Five phyla accounted for 99.2% of the mean relative abundances of all bacteria, Proteobacteria (53.4%), Firmicutes (23.4%), Bacteroidetes (14.2%), Fusobacteria (5.2%) and Actinobacteria (3.0%) (Figure S22). At genus level, the 10 most abundant genera at baseline included Haemophilus (25.5%), Neisseria (18.8%), Streptococcus (15.8%), Prevotella (9.5%), Veillonella (3.9%), Fusobacterium (3.2%), Alloprevotella (2.9%), Porphyromonas (2.7%), Moraxella (2.5%) and Leptotrichia (2.3%) (Figure S23).

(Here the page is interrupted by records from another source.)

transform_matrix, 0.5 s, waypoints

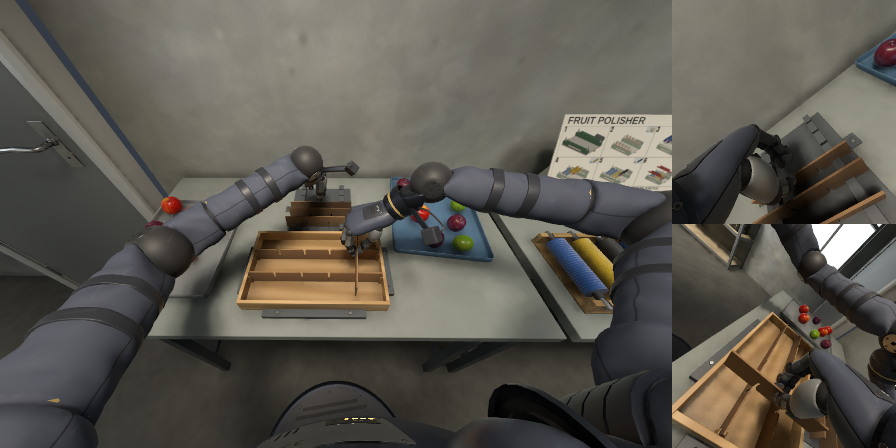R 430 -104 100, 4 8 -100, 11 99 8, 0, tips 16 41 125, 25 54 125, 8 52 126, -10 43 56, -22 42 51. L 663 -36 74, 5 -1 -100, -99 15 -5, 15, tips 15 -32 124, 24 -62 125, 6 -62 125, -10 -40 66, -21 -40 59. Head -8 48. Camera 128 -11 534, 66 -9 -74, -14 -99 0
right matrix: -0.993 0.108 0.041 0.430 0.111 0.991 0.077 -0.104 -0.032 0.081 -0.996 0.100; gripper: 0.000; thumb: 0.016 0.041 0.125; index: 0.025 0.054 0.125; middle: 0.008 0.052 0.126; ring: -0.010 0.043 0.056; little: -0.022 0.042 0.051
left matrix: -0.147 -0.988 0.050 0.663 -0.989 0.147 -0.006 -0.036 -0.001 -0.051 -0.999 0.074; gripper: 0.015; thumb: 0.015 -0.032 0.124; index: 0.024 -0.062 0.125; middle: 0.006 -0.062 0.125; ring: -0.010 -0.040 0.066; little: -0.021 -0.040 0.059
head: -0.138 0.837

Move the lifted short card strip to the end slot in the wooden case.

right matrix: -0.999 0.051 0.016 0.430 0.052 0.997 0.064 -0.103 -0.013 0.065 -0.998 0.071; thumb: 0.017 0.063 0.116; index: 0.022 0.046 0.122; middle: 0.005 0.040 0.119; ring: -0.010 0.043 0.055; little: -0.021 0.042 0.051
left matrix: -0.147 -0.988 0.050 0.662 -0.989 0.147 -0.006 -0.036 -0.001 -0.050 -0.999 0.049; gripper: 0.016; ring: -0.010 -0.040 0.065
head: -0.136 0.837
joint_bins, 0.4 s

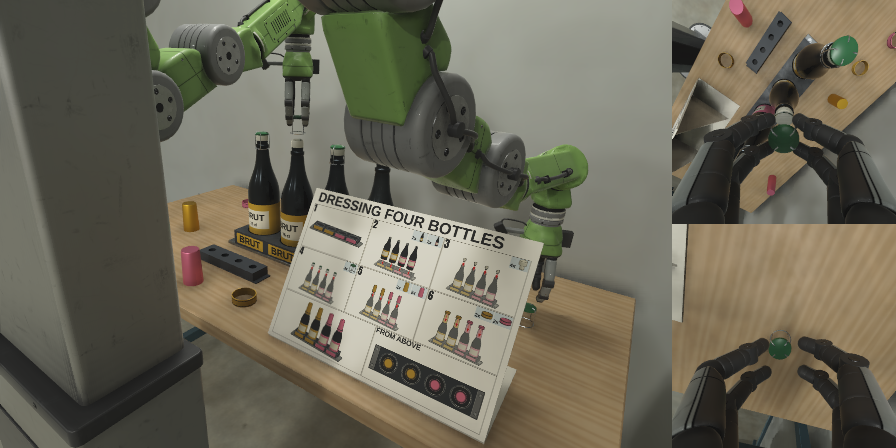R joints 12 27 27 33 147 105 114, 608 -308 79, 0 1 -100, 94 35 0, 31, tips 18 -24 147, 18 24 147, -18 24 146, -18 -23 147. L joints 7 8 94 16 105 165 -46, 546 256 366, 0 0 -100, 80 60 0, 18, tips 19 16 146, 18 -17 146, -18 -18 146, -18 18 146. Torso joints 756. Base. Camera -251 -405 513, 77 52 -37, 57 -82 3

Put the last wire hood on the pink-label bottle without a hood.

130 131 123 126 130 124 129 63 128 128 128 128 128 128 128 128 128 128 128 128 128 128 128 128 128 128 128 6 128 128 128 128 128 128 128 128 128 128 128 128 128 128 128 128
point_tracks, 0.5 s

To detect which genera were driving the changes in beta diversity observed between the trial arms at 48 weeks, we tested for differentially abundant taxa using ANCOM2. At baseline, no taxon was differentially abundant between the trial arms. At 48 weeks, 13 genera were differentially abundant between trial arms (Fig. 5 and S21). Moraxella, Haemophilus, Aggregatibacter, Streptobacillus, Peptococcus, ASV 205 (Clostridia_UCG-014) and ASV-62 (Lachnospiraceae) had significantly lower relative abundance in the AZM arm compared to placebo (Fig. 5). In contrast, Veillonella, Rothia, Lautropia, Actinomyces, Treponema and Oribacterium had increased in relative abundance in the AZM arm (Fig. 5A). Fifteen genera were detected to be differentially abundant in the samples from participants in the AZM arm between baseline and 48 weeks (Fig. 5A). There was a high degree of concordance between those genera detected as differentially abundant between AZM and placebo arms at 48 weeks and those detected as differentially abundant between the baseline and 48 weeks samples in the AZM arm (12 out of 16 genera were concordant, all with the same direction of effect) Fig. 5A.

Fig. 5
figure 5

Analysis of composition of microbiomes (ANCOM2) differential abundance testing for samples at each visit and between trial arms. Taxa identified as differentially abundant between trial arms at 48 weeks (A, left panel), between AZM arm at baseline and 48 weeks (A, middle panel) and between AZM arm at 48 and 72 weeks (A, right panel). Associations were considered significant using an ANCOM detection level ≥ 0.6. Stars on the right of each bar indicate ANCOM detection levels: levels > 0.6 are presented by 1 star, > 0.7 by 2 stars, > 0.8 by 3 stars and > 0.9 by 4 stars. The raw W statistic for each comparison is shown left of the stars. The horizontal length of each bar indicates the mean centered log ratio (CLR) difference in relative abundance. B Boxplots of log10 relative abundances of bacterial genera detected as differentially abundant by ANCOM2 by trial arm at 48 weeks (B) and within AZM arm at baseline, 48 and 72 weeks (C)

Full size image

When comparing baseline with 72 weeks, many of the same genera (Lautropia, Treponema, Rothia, Peptococcus, ASV_209 Clostridia, ASV_157 Absconditabacteria, Aggregatibacter, Moraxella, Haemophilus) that were differentially abundant when comparing baseline with 48 weeks remained differentially abundant, with the same direction of effect, however the magnitude of the difference (estimated by CLR mean difference) was generally reduced (Fig. 5A). Interestingly, several genera (Veillonella, Oribacterium, Streptobacillus, ASV_205 Clostridia, ASV_62 Lachnospiraceae) showed opposite directions of effect when comparing baseline to 48 weeks with baseline to 72 weeks.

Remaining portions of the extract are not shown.